Chance/Aleatory Music: This music was pioneered by John Cage. While his earlier pieces explored new rhythmic, structural, and timbral realms with the use of "square root rhythm" and prepared piano, he moved on to chance operations with his seminal Music of Changes for piano (1951). In this piece, the sequence of musical elements was determined compositionally by flipping coins. Cage went on to continue using chance operations for the rest of his life, though after the early 1950s, he used the oracles of the I Ching. Other notable composers who have used chance and indeterminacy operations in their music: Karlheinz Stockhausen, Pierre Boulez, and many others.

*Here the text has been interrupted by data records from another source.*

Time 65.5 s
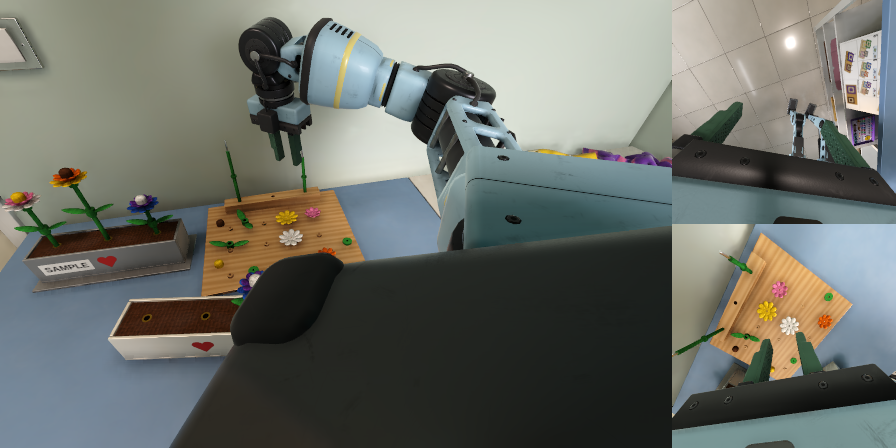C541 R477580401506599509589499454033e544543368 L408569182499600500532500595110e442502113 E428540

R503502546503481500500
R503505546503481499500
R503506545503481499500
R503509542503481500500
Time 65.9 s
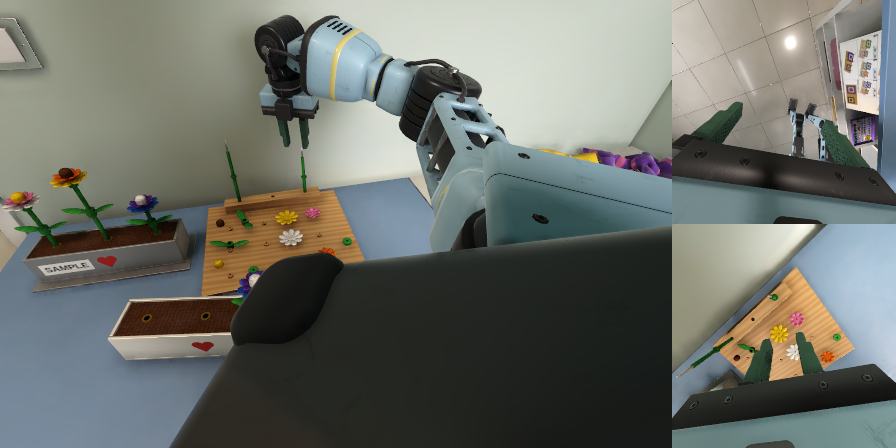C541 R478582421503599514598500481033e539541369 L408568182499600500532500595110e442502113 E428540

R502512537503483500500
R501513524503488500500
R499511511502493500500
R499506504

Minimalist Music: Considered by many to have been started by Terry Riley with In C (1963), minimalism is characterized by usually diatonic harmony, a pulsing rhythm, and repetitive phrasing. Often these materials are subjected to musical processes, such as phasing. Other notable composers in this genre are Steve Reich, Philip Glass, La Monte Young, and Gavin Bryars.

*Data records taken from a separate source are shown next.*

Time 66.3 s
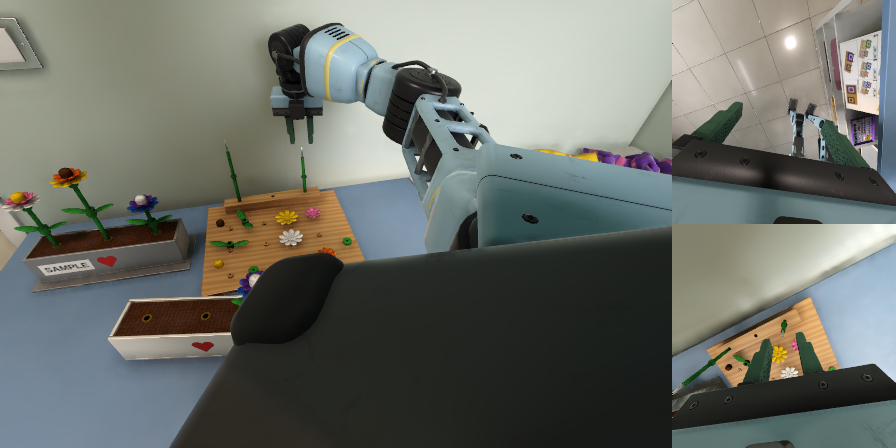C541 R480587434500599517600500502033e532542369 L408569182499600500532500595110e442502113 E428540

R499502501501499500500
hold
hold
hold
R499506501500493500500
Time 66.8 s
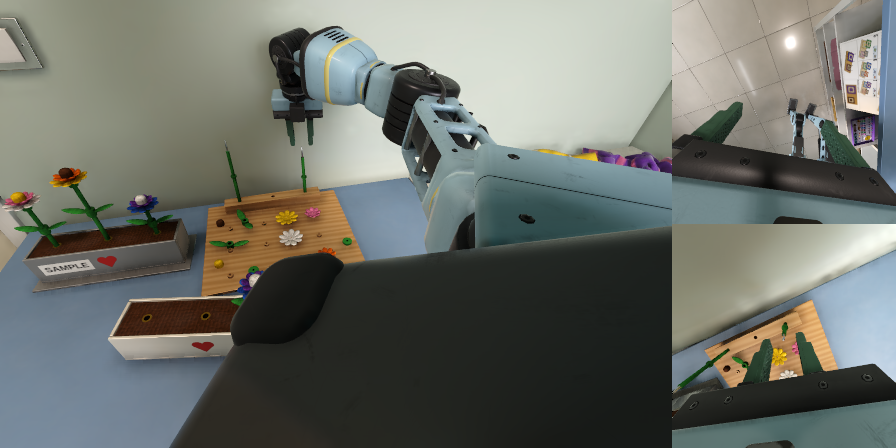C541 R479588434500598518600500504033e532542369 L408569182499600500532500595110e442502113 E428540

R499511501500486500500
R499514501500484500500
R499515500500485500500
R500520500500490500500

Conceptual/Transcendental Music: This area of experimental music is, by definition, hard to classify, because the music in the genre is often combined with conceptual art, and transcends genre-based distinctions. Influenced by the minimalists, aleatory composers, and conceptual art movements such as Fluxus, this music is often represented through text-based or graphical scores, and sometimes includes improvisation. Composers in this group include La Monte Young, Pauline Oliveros, and Cornelius Cardew.

Improvisation: Experimental improvisors often fuse noise, traditional musics, and jazz . Notable experimental improvisors include Pauline Oliveros and the Deep Listening Band, Anthony Braxton, Cecil Taylor, Cornelius Cardew and AMM, and Fred Frith.

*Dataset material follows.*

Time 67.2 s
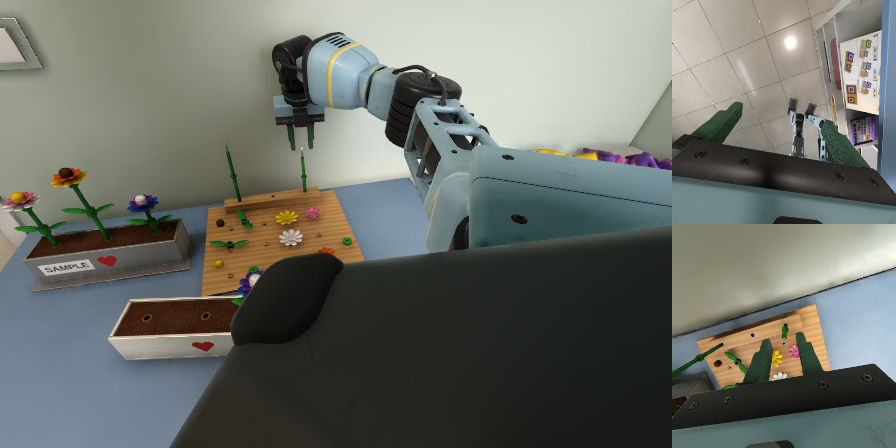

New experimental music continues to be made every day. Current musicians such as Diamanda Galas, Laurie Anderson, Ikue Mori, John Zorn, Kaffe Matthews, and others push boundaries and genres. Indeed, this new music is so new that there have yet to be classifications invented for much of it.

Experimental music relies on the concept of the composition itself having an uncertain performance. The idea being that the composer no longer controls every aspect of the composition, that some parts are left as variables. That there is the possibility of two completely different performances of the same piece.

A very renowned piece is 4'33" by John Cage. Although no longer relevant in terms of today's music. At its time it was one of the first pieces of experimental music composed.

Other experimental pieces include the use of the audience in the very make up of the piece. So that each individual performance varies with the audience.

However the term 'Experimental Music' is often mis-used to define music that is, rather, not an experiment in itself. But rather breaks the musical rules and confines that have supposedly been imposed.

Artists such as Moby (see below) are not really experimental musicians. It can be argued that the music that they create was an experiment originally. As It was.

If anyone attempts to create music by melding and breaking genre's in a way that has not been done before, it is, in a sense, experimental. But it is not to be assumed that their music is experimental. It is instead only themselves who have experimented, and only once usually.

There are also bands such as Pink Floyd and Radiohead, who experiment many times over their musical careers. But they are not experimental musicians, nor do they create experimental music.

Their experiment is only that they are bending/breaking genre's. Not that they are composing music as an experiment.

An experimental piece has only the confines that the composer must be uncertain as to how the piece will sound, when performed, and performance to performance.